I am a fan of many things.  Two of these are documentary films and checking out DVDs from the library – or as I like to call it “LibraryFlix”.  A few days ago I flew through the closest branch of my local library system to stock up on discs; I had a long weekend planned comprised of sitting on my couch while working on my laptop (AKA right now).  One of the films I picked up is titled, simply, Soundtracker.

The “Soundtracker” is both a ‘who’ and a ‘what’ – a person and what they do.  More specifically, The Soundtracker is a Washington State man by the name of Gordon Hempton, and he records sounds as they happen in nature that captures his imagination.  With decades of experience with this endeavour, Mr. Hempton has become an Emmy Award-winning recorder of sounds and occurrences.

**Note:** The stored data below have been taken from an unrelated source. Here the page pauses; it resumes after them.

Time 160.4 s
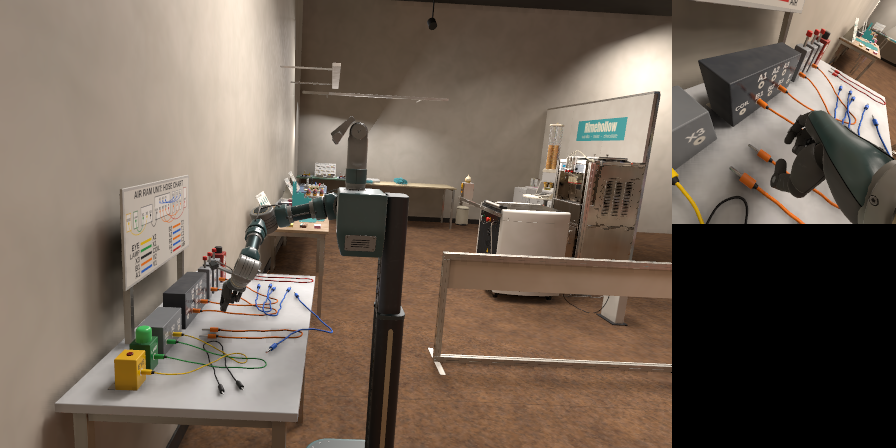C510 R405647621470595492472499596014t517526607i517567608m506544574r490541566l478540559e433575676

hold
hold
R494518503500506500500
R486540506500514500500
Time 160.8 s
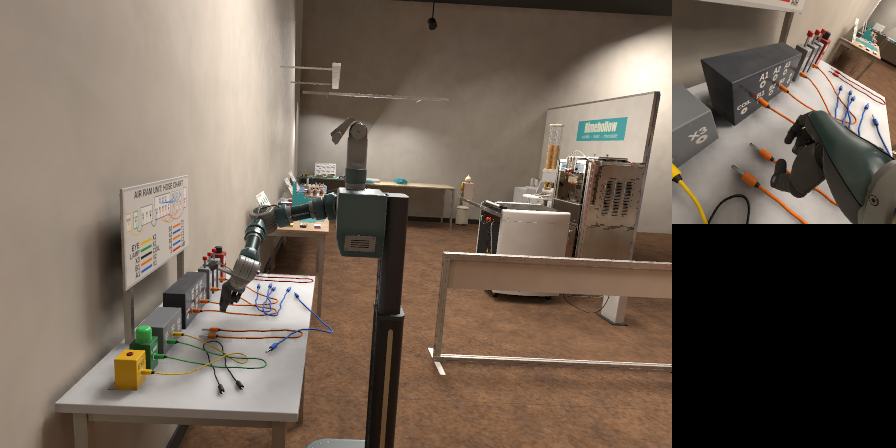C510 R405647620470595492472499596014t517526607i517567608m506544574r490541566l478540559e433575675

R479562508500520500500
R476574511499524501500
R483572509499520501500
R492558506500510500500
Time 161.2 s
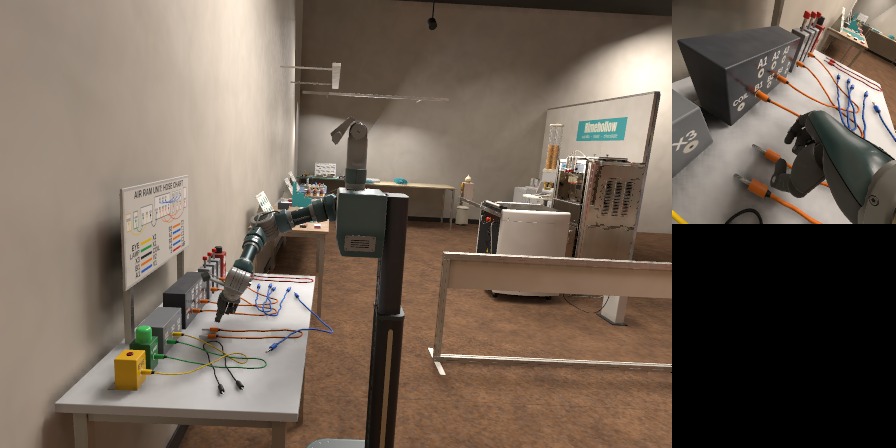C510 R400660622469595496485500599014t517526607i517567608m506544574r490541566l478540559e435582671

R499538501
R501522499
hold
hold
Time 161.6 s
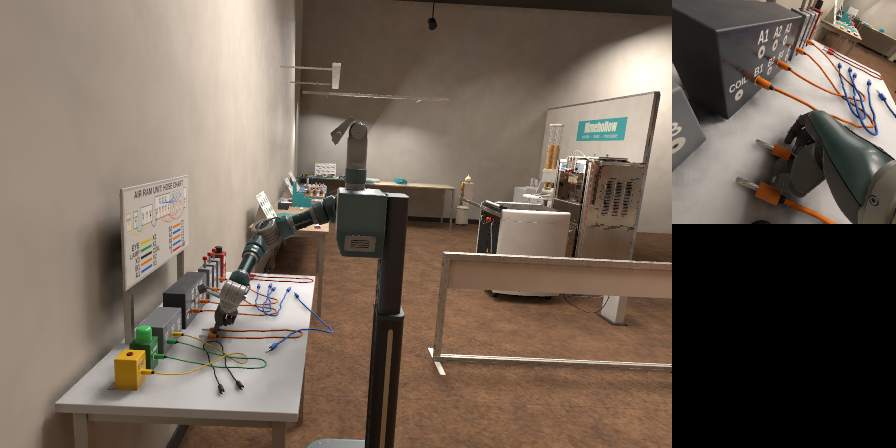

I identified with much of what I saw (or perhaps I should say ‘heard’) in watching this documentary – both with how Mr. Hempton hears things and has interest in recording them along with the joys and frustrations found in making these recordings.  (To this end, I have specific points which I have listed below.)

So here’s the wrap-up and take-away, dear reader … If you want to see what going out and recording is like, watch this documentary.  If you want to get a view into the life and work of an Emmy Award-winning audio recording artist, watch this documentary.  If you want to see and hear how it is that people like Mr. Hempton and myself are inspired, watch this documentary.

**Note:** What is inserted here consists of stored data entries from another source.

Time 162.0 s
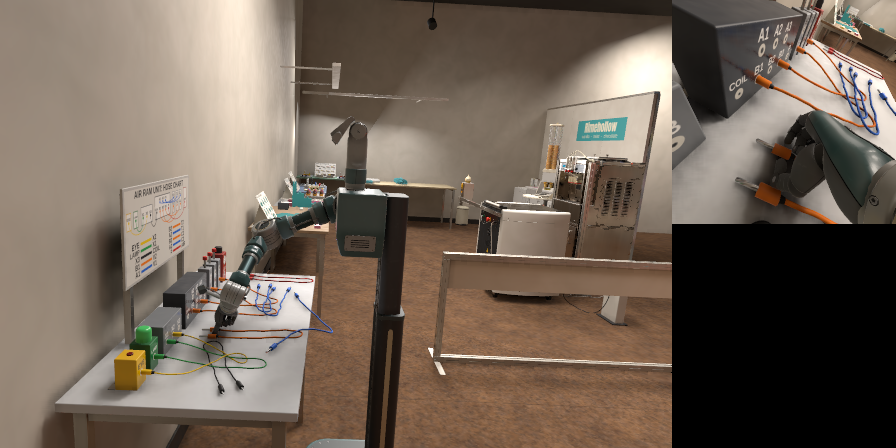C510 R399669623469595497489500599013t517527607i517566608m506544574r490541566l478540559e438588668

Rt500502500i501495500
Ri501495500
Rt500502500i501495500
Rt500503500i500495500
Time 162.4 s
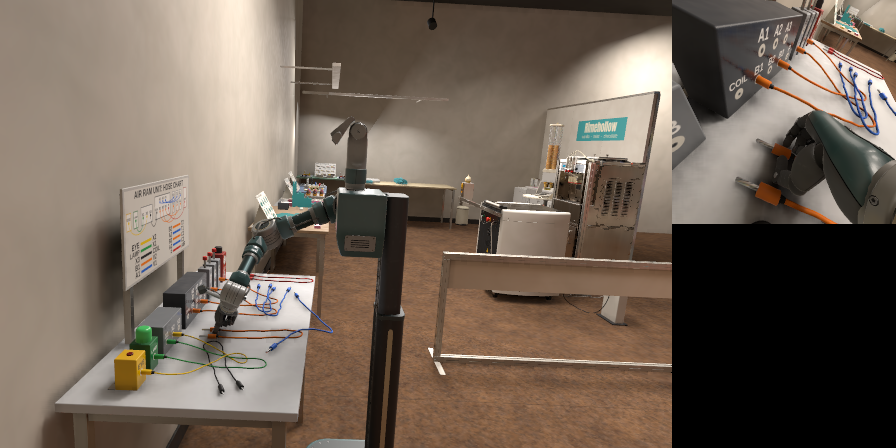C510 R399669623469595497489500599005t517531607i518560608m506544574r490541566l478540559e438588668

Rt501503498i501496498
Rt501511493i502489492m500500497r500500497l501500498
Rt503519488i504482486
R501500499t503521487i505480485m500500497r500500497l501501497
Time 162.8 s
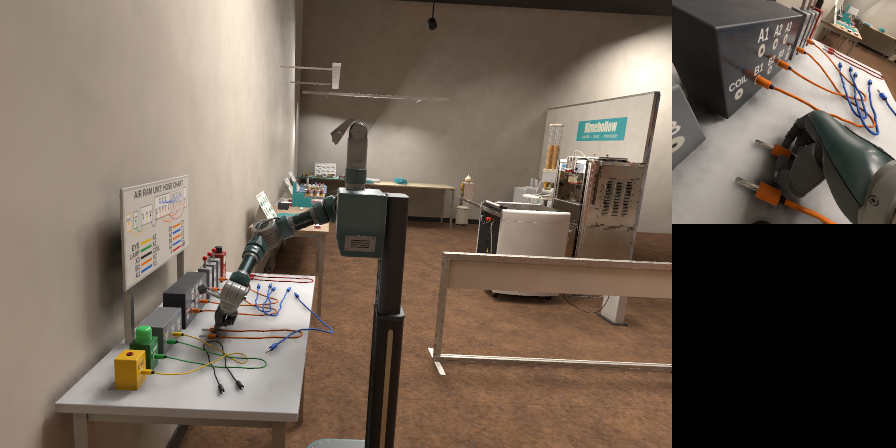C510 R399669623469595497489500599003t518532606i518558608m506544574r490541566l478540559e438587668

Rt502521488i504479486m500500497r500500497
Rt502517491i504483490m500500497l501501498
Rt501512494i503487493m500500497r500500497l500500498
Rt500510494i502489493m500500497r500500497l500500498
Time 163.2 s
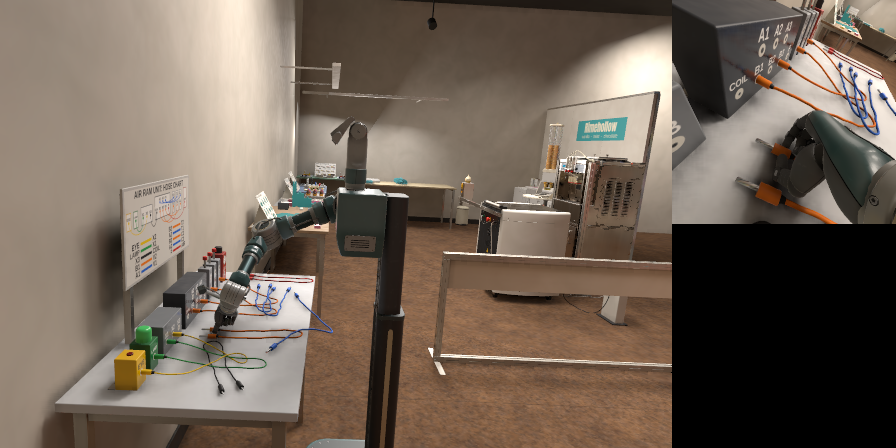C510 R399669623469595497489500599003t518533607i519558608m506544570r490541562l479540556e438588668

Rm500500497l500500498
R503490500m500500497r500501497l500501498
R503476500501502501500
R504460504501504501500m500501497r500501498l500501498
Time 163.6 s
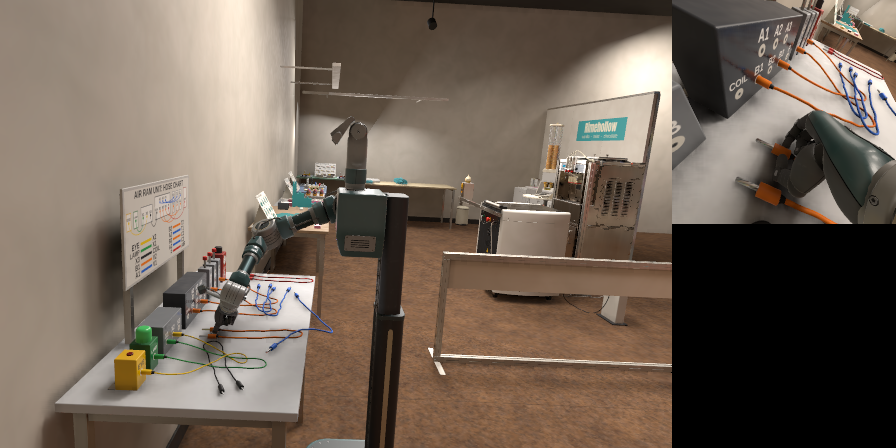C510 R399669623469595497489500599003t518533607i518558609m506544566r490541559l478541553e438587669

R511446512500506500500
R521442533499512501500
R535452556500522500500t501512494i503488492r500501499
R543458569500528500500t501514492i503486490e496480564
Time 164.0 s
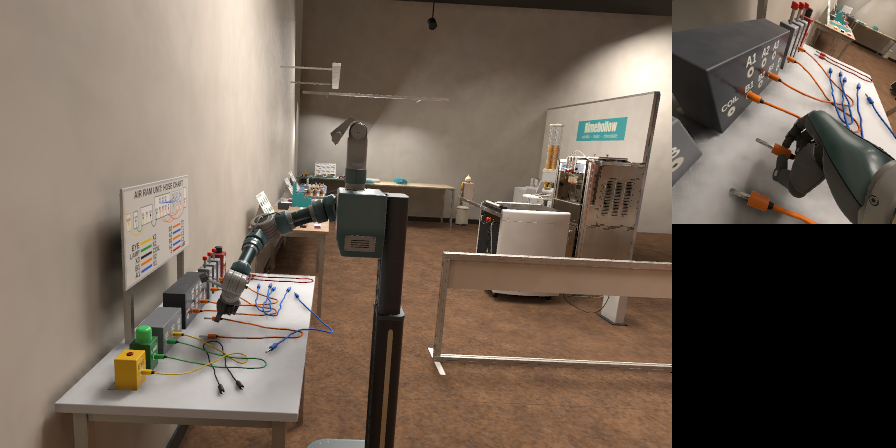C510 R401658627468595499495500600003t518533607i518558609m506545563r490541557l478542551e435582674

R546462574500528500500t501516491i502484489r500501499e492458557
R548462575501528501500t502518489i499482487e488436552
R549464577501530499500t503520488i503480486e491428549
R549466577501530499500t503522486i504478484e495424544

Personally … I want a copy of this documentary and I’ve found where I can buy it online.  Wait a minute … I think I exchanged a few emailed with Mr. Hempton a few months back.  Okay, gotta scoot – there are half a dozen hummingbirds at a bird feeder and I want to record them.  That said …

Stop,     get Quiet,            Observe –

Don

Links


Similarities

  • Like me, Gordon Hempton previously lived in Seattle.  While he liked sounds in the city, he found that what he most liked and wanted to capture was nature sounds.
  • 14 minutes into the documentary Mr. Hempton is seen doing a recording session.  He simply wants to catch tall grass blowing in a slight breeze.  As he’s trying to do this, a plane passes over him and his gear.  While I like recording things as they happen, I understand this problem and frustration.  For Mr. Hempton it occurs over and over again through the documentary – which is part of the point of the documentary — that there are few places people can go totally free of machine noises.  Personally, while I like capturing an experience, there are things I want not in my recording — for example, if I’ve set up on a beach between the shoreline and nearby train tracks (as with one of my projects), I want to record waves and trains … not the leaf-blower operated by the grounds-keeper of a near-by high-rent house.  Yeah, this happens, I understand that, and there is no control over it — but it blows all the effort behind the recording session and it comes to seem that there is little to no auditory peace.
  • Generally speaking, I identify with much of what I saw – and heard – in this documentary – about hearing things, wanting to record certain things and wanting to record them without certain things, getting and being quiet, experiencing what is around you, the excitement (as in this documentary when he gets the train, horn, and bird) when you capture what you imagined in your mind’s ear, recording things only as they were and not combining sounds to achieve a certain sound.